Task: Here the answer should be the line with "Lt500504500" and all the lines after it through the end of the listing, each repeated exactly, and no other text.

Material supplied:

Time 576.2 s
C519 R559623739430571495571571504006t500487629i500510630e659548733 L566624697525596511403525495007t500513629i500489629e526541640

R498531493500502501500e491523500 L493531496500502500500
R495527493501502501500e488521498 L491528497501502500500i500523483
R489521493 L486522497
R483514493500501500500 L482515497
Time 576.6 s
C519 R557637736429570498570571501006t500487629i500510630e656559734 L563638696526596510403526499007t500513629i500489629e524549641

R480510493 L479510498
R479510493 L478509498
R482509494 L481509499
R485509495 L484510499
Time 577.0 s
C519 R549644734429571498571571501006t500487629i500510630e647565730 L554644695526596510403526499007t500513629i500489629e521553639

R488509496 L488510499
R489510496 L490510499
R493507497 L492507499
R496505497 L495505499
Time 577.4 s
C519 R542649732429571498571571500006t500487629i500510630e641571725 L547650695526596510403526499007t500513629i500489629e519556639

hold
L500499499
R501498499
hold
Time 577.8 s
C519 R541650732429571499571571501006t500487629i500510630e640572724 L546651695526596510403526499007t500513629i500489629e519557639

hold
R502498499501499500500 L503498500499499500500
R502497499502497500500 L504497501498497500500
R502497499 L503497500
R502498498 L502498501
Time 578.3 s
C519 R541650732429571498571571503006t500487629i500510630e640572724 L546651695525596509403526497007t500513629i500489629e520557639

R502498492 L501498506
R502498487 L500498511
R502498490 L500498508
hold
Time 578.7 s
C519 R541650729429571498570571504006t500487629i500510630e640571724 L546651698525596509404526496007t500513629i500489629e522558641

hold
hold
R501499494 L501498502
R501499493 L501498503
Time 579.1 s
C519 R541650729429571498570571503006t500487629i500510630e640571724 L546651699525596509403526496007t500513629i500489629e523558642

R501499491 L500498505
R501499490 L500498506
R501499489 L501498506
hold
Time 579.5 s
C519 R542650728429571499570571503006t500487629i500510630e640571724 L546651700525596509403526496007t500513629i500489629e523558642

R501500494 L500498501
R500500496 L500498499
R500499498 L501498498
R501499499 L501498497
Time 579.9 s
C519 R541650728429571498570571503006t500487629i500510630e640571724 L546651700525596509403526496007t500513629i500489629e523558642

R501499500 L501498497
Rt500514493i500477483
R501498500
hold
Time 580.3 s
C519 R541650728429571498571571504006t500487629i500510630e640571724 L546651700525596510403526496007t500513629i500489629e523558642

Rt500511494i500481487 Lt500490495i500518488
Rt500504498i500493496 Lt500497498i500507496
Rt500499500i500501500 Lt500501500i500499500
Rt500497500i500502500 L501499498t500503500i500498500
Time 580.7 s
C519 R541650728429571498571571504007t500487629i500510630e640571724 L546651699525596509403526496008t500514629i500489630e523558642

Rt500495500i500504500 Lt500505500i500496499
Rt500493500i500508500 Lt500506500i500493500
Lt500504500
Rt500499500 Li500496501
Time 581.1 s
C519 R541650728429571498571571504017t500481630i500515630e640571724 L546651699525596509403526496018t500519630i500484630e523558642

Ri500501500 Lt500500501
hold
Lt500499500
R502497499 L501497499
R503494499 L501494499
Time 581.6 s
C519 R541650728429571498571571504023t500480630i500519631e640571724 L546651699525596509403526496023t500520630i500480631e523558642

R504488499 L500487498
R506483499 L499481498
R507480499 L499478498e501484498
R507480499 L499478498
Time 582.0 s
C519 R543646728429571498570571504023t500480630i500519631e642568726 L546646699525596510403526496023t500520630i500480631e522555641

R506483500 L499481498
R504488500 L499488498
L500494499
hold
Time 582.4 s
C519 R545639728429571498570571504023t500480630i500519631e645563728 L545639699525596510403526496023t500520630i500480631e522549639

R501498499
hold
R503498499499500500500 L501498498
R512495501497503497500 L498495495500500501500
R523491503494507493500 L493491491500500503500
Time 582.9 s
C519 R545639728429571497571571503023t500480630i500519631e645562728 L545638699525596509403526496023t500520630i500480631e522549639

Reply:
Lt500504500
Rt500499500 Li500496501
Time 581.1 s
C519 R541650728429571498571571504017t500481630i500515630e640571724 L546651699525596509403526496018t500519630i500484630e523558642

Ri500501500 Lt500500501
hold
Lt500499500
R502497499 L501497499
R503494499 L501494499
Time 581.6 s
C519 R541650728429571498571571504023t500480630i500519631e640571724 L546651699525596509403526496023t500520630i500480631e523558642

R504488499 L500487498
R506483499 L499481498
R507480499 L499478498e501484498
R507480499 L499478498
Time 582.0 s
C519 R543646728429571498570571504023t500480630i500519631e642568726 L546646699525596510403526496023t500520630i500480631e522555641

R506483500 L499481498
R504488500 L499488498
L500494499
hold
Time 582.4 s
C519 R545639728429571498570571504023t500480630i500519631e645563728 L545639699525596510403526496023t500520630i500480631e522549639

R501498499
hold
R503498499499500500500 L501498498
R512495501497503497500 L498495495500500501500
R523491503494507493500 L493491491500500503500
Time 582.9 s
C519 R545639728429571497571571503023t500480630i500519631e645562728 L545638699525596509403526496023t500520630i500480631e522549639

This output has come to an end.